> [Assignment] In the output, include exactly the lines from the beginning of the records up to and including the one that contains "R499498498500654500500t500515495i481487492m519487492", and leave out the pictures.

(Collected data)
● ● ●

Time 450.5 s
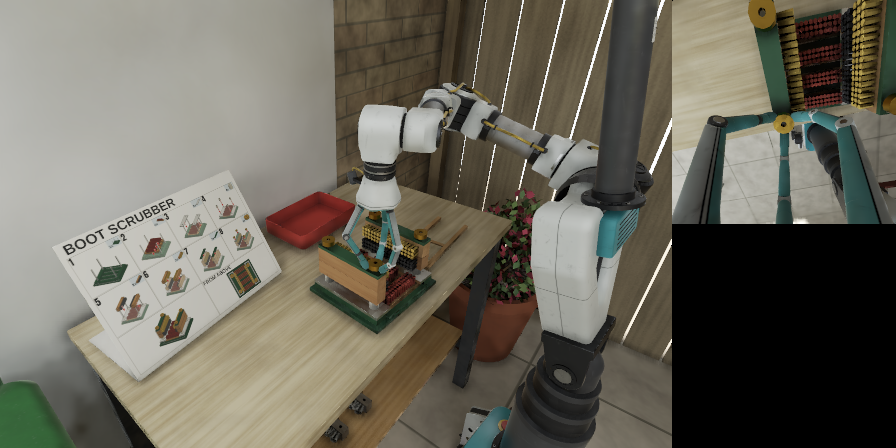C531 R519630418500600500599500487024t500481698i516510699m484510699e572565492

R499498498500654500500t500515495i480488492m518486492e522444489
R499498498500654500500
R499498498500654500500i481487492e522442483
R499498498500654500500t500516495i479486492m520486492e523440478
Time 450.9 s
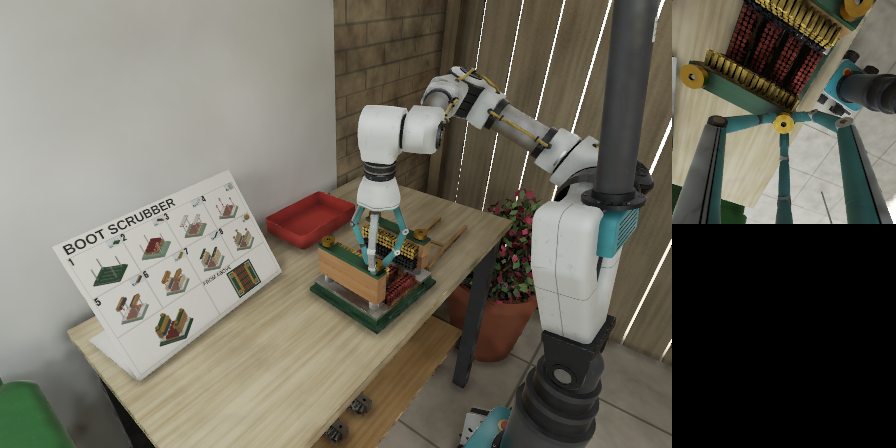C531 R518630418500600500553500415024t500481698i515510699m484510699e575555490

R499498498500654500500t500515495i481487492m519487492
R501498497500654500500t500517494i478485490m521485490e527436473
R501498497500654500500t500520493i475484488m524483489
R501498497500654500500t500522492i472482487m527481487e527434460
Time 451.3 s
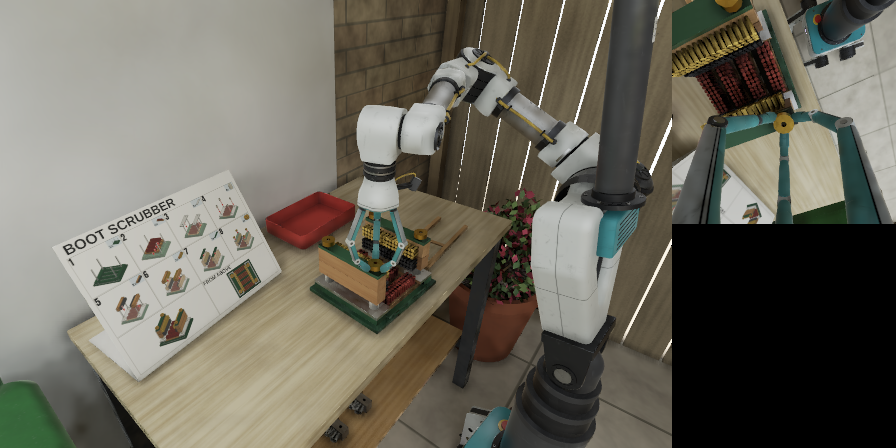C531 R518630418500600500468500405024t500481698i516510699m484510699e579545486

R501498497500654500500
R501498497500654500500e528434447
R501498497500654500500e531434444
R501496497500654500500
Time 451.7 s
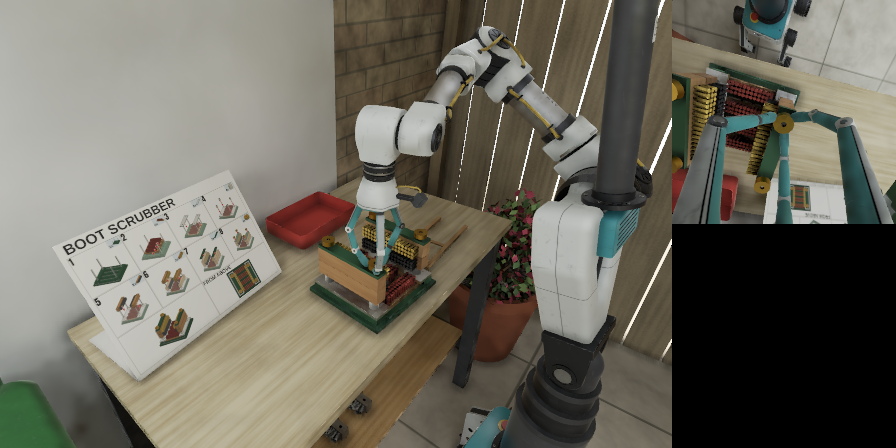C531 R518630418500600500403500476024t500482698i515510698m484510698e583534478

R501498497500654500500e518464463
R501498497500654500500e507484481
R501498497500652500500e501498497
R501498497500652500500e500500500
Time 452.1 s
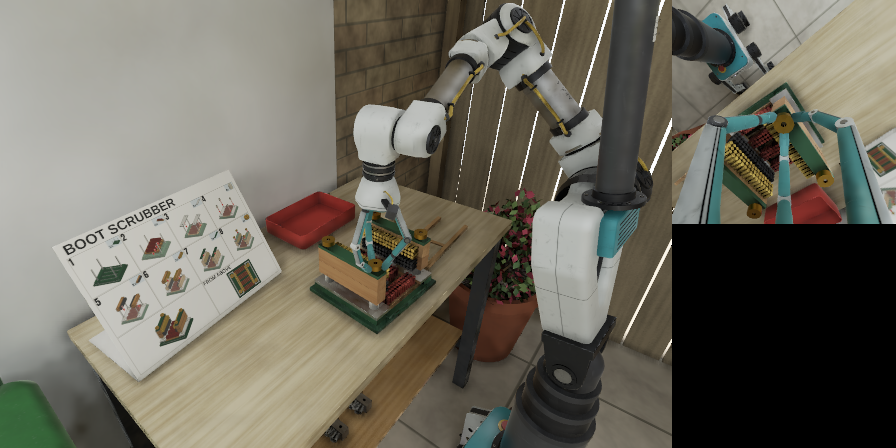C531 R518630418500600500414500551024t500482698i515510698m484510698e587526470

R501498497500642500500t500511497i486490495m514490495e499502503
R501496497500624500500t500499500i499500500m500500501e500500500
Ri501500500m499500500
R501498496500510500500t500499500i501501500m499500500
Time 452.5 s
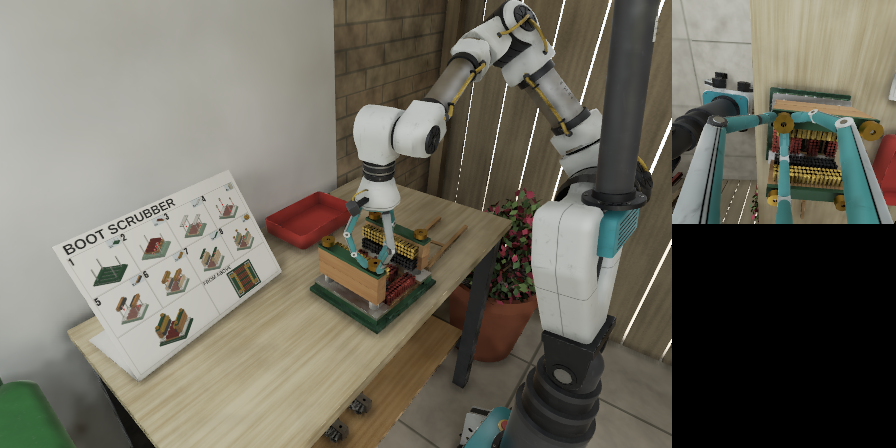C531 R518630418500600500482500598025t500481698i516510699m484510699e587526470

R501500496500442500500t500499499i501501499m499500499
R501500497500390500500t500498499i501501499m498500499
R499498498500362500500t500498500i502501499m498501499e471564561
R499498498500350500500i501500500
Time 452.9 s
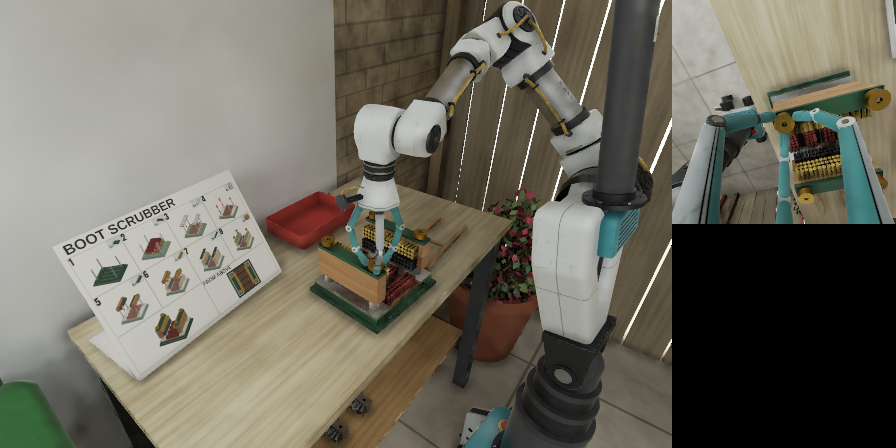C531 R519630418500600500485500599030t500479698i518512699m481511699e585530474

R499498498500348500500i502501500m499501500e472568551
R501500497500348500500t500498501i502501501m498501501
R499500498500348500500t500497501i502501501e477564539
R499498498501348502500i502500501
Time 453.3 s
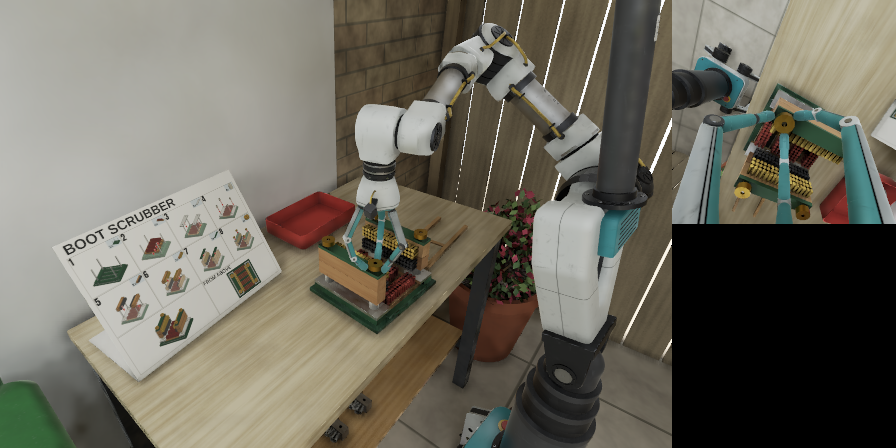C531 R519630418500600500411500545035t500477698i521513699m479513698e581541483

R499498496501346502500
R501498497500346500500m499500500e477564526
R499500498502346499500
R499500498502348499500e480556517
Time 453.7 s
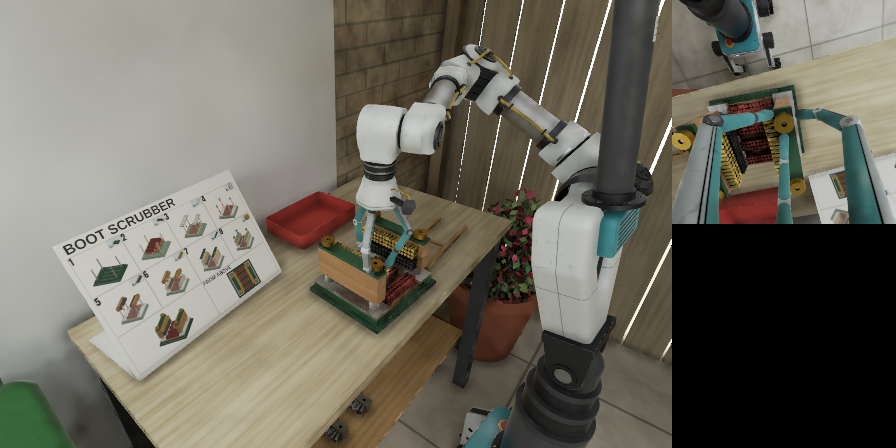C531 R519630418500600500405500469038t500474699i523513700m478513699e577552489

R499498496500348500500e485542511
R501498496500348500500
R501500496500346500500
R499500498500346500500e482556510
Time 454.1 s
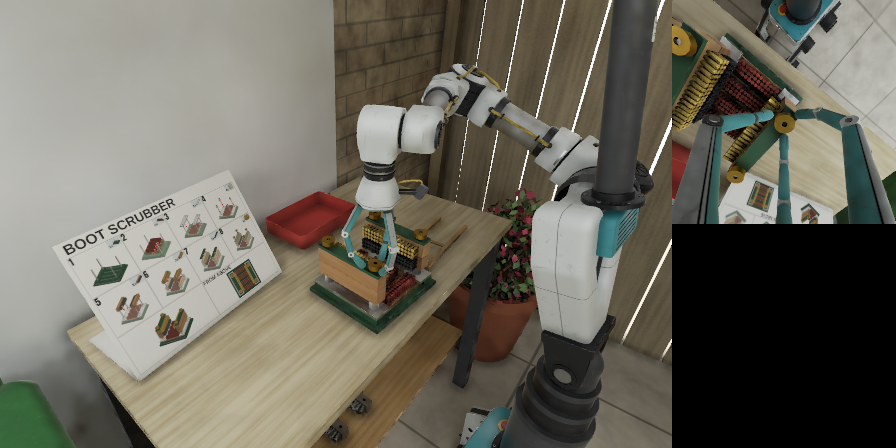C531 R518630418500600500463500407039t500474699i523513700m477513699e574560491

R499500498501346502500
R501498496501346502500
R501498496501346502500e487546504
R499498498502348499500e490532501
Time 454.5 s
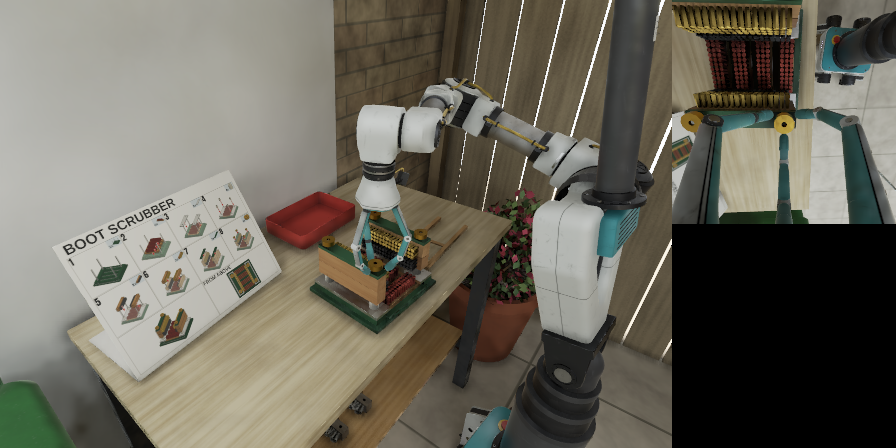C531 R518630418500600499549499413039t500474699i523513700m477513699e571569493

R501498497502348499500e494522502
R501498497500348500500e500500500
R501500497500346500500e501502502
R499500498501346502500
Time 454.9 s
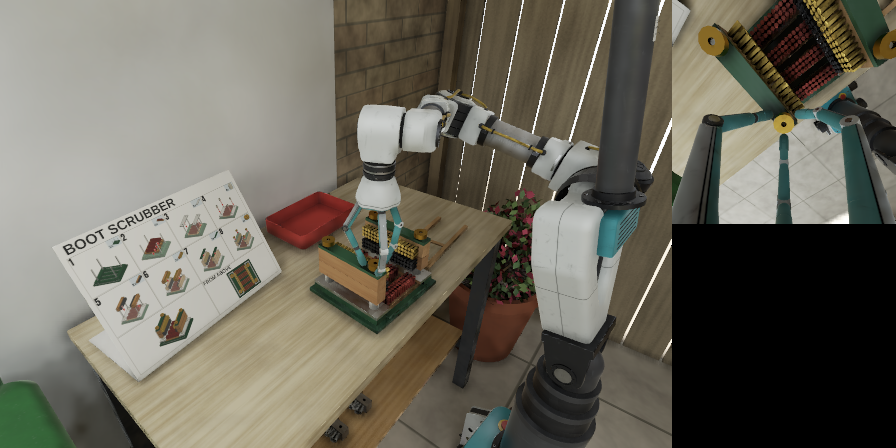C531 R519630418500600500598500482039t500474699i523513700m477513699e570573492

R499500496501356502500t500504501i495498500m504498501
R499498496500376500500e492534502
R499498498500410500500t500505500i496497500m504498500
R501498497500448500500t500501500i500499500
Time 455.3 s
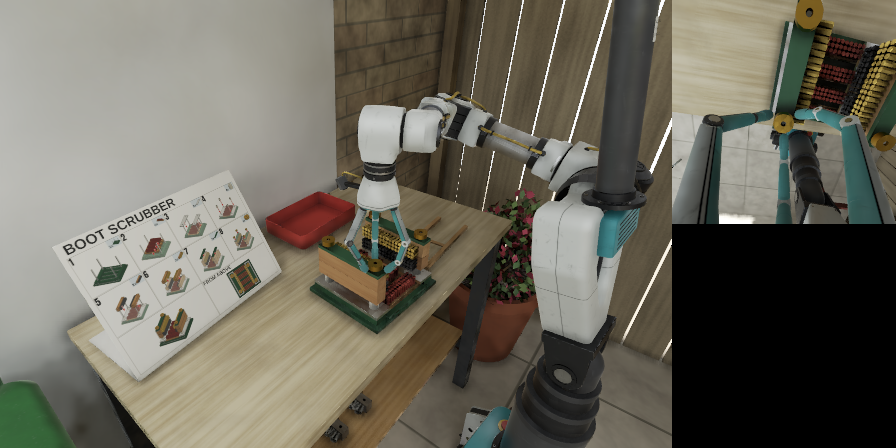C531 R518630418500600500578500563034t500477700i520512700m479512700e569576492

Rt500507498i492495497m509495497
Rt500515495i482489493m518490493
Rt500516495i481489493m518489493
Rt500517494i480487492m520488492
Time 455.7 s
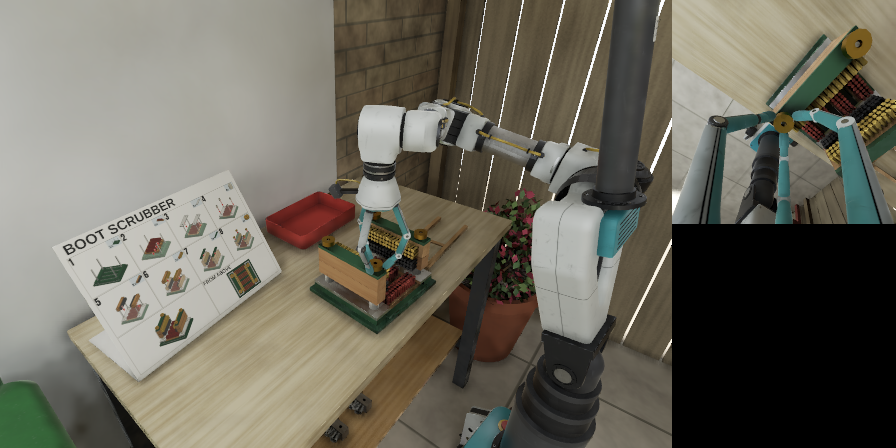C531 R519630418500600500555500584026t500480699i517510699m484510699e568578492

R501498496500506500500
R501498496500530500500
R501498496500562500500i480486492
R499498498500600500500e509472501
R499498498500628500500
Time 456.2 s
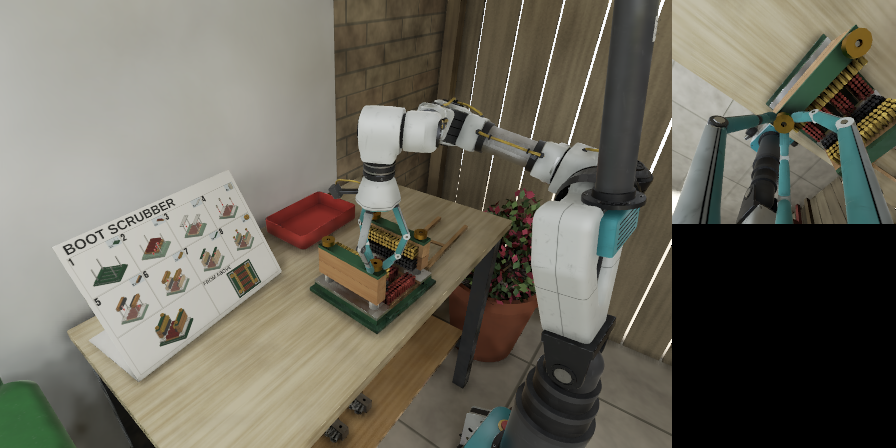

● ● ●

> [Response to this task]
Time 450.5 s
C531 R519630418500600500599500487024t500481698i516510699m484510699e572565492

R499498498500654500500t500515495i480488492m518486492e522444489
R499498498500654500500
R499498498500654500500i481487492e522442483
R499498498500654500500t500516495i479486492m520486492e523440478
Time 450.9 s
C531 R518630418500600500553500415024t500481698i515510699m484510699e575555490

R499498498500654500500t500515495i481487492m519487492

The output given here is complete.